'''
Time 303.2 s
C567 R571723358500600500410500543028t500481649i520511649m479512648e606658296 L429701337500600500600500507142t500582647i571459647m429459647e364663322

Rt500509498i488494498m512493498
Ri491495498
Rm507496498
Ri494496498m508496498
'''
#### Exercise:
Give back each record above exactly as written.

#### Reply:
Time 303.2 s
C567 R571723358500600500410500543028t500481649i520511649m479512648e606658296 L429701337500600500600500507142t500582647i571459647m429459647e364663322

Rt500509498i488494498m512493498
Ri491495498
Rm507496498
Ri494496498m508496498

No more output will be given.